Monday, January 18, 2021

Deal

272.

Every gambler worth her weight knows when to quit. It is an essential skill, a sixth sense, aware of that enough is enough and it's time to pack the crazy bones and head home. Before disaster strikes. Before all the winnings evaporate into the ionosphere like water turning to steam. I sit in my makeshift gymnasium after a particularly gnarly therapy session with Mustang, who, although realizing the anguish it creates, understands its necessity. Accelerated convalescence, she says, suck it up. Perhaps in some form of telepathic projection I envision myself in Davis' cleats - and I can't shake the feeling, how they say in Italian, 'non sfidare la fortuna - don't press your luck - is a perfect and literal translation of the current situation.

I am also a touch irritated at myself for my outlandish - although well intentioned - breech of protocol by using Davis' code name in a tactical communication. That's where it starts, I school myself, the details, the small stuff, somebody along the chain gets sloppy and before you can say 'whose there?' the knock knock is at your door. These guys, the bad guys, the guys that want to exterminate us like ticks, are good. We have to simply be better, every way and all the time.

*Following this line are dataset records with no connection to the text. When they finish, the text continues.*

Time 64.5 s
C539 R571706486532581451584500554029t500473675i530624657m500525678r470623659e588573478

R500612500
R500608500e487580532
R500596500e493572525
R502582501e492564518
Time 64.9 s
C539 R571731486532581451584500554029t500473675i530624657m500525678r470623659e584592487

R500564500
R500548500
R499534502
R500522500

Davis and Saunders as Sharkey and Bess show up ten minutes early for the scheduled 1000 meeting with Alexander Goldson, the new CEO of the most powerful gaming syndicate in Vegas. Meaning, of course, that the Vegas borders extend from California to Connecticut, Minnesota to New Mexico. And all point spreads between. Sharkey is an international con-man disguised as a flamboyant high roller whose salesmanship and bravado will attempt to reinstate an arrangement made, and agreed to, by his predecessor. The stakes are astronomical and the risk slight - for the consortium whose only requirement is to fund the staging of the operation, somewhere in the neighborhood of five large, Sharkey brazenly estimates. "Plus the pot has just increased significantly with our skillful internal change of personnel, Mr. Big out and the brains behind the computer program guaranteed to wrap the green bow of the present, in," he tells Goldson and six of his legal consultants and a pair of security specialists. Saunders sits close to his right, looking every bit the modern and sophisticated femme fatale, sporting a lapel diamond the dazzling glimmer of which she blinds each of the gentlemen seated around the polished Brazilian teak oval slab of greed.

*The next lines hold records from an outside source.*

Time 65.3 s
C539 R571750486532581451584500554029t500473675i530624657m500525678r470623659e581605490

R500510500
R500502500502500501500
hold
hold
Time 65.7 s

"Continue," Goldson instructs.

His continuation of, "as a demonstration of our reach - and its potential - on Sunday we will bankrupt your most profitable operation," creates the exact response he was seeking, so he pushes it into the dramatic unknown, risking the entire operation with one preposterous prediction, "Sunday's game will transfer five million dollars from your cashier's cage to our pocket in the Luxor Sports Book."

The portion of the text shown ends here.